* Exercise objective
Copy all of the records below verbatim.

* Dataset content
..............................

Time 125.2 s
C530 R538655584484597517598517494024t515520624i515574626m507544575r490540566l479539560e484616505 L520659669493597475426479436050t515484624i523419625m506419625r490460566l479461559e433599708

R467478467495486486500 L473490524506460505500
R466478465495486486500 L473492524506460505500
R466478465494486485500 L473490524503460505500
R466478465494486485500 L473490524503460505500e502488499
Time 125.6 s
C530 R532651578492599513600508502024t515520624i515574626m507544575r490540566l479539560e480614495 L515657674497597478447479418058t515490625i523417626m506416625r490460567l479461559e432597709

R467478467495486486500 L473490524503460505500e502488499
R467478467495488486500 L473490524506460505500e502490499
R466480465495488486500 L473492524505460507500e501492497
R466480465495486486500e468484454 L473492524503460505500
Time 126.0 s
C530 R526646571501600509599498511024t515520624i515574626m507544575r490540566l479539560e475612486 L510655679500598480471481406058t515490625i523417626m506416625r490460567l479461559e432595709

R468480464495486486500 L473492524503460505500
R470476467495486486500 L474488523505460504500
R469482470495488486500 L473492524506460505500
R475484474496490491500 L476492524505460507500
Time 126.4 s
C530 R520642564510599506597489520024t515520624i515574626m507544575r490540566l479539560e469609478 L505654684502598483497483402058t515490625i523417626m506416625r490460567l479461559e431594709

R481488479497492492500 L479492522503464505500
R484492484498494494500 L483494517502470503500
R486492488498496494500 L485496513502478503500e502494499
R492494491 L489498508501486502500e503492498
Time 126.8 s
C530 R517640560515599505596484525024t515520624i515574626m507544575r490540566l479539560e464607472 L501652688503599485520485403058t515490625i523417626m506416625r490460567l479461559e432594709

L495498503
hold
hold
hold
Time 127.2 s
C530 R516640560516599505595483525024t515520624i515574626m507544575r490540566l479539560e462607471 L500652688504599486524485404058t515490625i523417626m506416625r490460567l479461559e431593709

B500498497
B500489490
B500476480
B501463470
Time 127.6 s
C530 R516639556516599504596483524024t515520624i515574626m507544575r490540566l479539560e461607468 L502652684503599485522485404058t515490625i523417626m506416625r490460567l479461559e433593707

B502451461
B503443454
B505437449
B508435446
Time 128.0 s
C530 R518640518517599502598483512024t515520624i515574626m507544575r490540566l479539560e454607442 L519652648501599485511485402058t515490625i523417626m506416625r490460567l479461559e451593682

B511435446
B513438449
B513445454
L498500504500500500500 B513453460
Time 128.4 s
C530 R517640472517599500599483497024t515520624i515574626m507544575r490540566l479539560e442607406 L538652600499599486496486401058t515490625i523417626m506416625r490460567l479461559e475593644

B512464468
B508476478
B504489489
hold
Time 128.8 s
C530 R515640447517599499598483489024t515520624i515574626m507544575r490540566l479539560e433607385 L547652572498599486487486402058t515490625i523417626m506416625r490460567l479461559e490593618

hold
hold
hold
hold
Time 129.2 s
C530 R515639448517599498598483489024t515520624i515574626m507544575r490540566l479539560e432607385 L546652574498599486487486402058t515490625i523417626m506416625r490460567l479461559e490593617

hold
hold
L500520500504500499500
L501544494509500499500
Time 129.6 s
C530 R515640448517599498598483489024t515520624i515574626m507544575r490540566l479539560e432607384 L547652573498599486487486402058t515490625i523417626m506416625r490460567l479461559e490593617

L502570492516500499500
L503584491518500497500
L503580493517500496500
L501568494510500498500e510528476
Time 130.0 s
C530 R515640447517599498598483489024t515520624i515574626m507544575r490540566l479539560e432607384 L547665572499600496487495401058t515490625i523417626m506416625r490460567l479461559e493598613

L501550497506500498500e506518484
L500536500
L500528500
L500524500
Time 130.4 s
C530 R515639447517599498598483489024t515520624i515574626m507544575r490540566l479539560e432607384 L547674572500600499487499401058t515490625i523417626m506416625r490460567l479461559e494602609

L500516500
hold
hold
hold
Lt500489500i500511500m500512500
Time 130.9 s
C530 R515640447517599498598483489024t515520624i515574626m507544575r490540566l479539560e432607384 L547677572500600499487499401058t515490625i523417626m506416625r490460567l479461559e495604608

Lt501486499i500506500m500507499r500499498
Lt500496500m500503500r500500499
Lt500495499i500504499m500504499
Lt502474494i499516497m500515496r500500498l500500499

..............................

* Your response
Time 125.2 s
C530 R538655584484597517598517494024t515520624i515574626m507544575r490540566l479539560e484616505 L520659669493597475426479436050t515484624i523419625m506419625r490460566l479461559e433599708

R467478467495486486500 L473490524506460505500
R466478465495486486500 L473492524506460505500
R466478465494486485500 L473490524503460505500
R466478465494486485500 L473490524503460505500e502488499
Time 125.6 s
C530 R532651578492599513600508502024t515520624i515574626m507544575r490540566l479539560e480614495 L515657674497597478447479418058t515490625i523417626m506416625r490460567l479461559e432597709

R467478467495486486500 L473490524503460505500e502488499
R467478467495488486500 L473490524506460505500e502490499
R466480465495488486500 L473492524505460507500e501492497
R466480465495486486500e468484454 L473492524503460505500
Time 126.0 s
C530 R526646571501600509599498511024t515520624i515574626m507544575r490540566l479539560e475612486 L510655679500598480471481406058t515490625i523417626m506416625r490460567l479461559e432595709

R468480464495486486500 L473492524503460505500
R470476467495486486500 L474488523505460504500
R469482470495488486500 L473492524506460505500
R475484474496490491500 L476492524505460507500
Time 126.4 s
C530 R520642564510599506597489520024t515520624i515574626m507544575r490540566l479539560e469609478 L505654684502598483497483402058t515490625i523417626m506416625r490460567l479461559e431594709

R481488479497492492500 L479492522503464505500
R484492484498494494500 L483494517502470503500
R486492488498496494500 L485496513502478503500e502494499
R492494491 L489498508501486502500e503492498
Time 126.8 s
C530 R517640560515599505596484525024t515520624i515574626m507544575r490540566l479539560e464607472 L501652688503599485520485403058t515490625i523417626m506416625r490460567l479461559e432594709

L495498503
hold
hold
hold
Time 127.2 s
C530 R516640560516599505595483525024t515520624i515574626m507544575r490540566l479539560e462607471 L500652688504599486524485404058t515490625i523417626m506416625r490460567l479461559e431593709

B500498497
B500489490
B500476480
B501463470
Time 127.6 s
C530 R516639556516599504596483524024t515520624i515574626m507544575r490540566l479539560e461607468 L502652684503599485522485404058t515490625i523417626m506416625r490460567l479461559e433593707

B502451461
B503443454
B505437449
B508435446
Time 128.0 s
C530 R518640518517599502598483512024t515520624i515574626m507544575r490540566l479539560e454607442 L519652648501599485511485402058t515490625i523417626m506416625r490460567l479461559e451593682

B511435446
B513438449
B513445454
L498500504500500500500 B513453460
Time 128.4 s
C530 R517640472517599500599483497024t515520624i515574626m507544575r490540566l479539560e442607406 L538652600499599486496486401058t515490625i523417626m506416625r490460567l479461559e475593644

B512464468
B508476478
B504489489
hold
Time 128.8 s
C530 R515640447517599499598483489024t515520624i515574626m507544575r490540566l479539560e433607385 L547652572498599486487486402058t515490625i523417626m506416625r490460567l479461559e490593618

hold
hold
hold
hold
Time 129.2 s
C530 R515639448517599498598483489024t515520624i515574626m507544575r490540566l479539560e432607385 L546652574498599486487486402058t515490625i523417626m506416625r490460567l479461559e490593617

hold
hold
L500520500504500499500
L501544494509500499500
Time 129.6 s
C530 R515640448517599498598483489024t515520624i515574626m507544575r490540566l479539560e432607384 L547652573498599486487486402058t515490625i523417626m506416625r490460567l479461559e490593617

L502570492516500499500
L503584491518500497500
L503580493517500496500
L501568494510500498500e510528476
Time 130.0 s
C530 R515640447517599498598483489024t515520624i515574626m507544575r490540566l479539560e432607384 L547665572499600496487495401058t515490625i523417626m506416625r490460567l479461559e493598613

L501550497506500498500e506518484
L500536500
L500528500
L500524500
Time 130.4 s
C530 R515639447517599498598483489024t515520624i515574626m507544575r490540566l479539560e432607384 L547674572500600499487499401058t515490625i523417626m506416625r490460567l479461559e494602609

L500516500
hold
hold
hold
Lt500489500i500511500m500512500
Time 130.9 s
C530 R515640447517599498598483489024t515520624i515574626m507544575r490540566l479539560e432607384 L547677572500600499487499401058t515490625i523417626m506416625r490460567l479461559e495604608

Lt501486499i500506500m500507499r500499498
Lt500496500m500503500r500500499
Lt500495499i500504499m500504499
Lt502474494i499516497m500515496r500500498l500500499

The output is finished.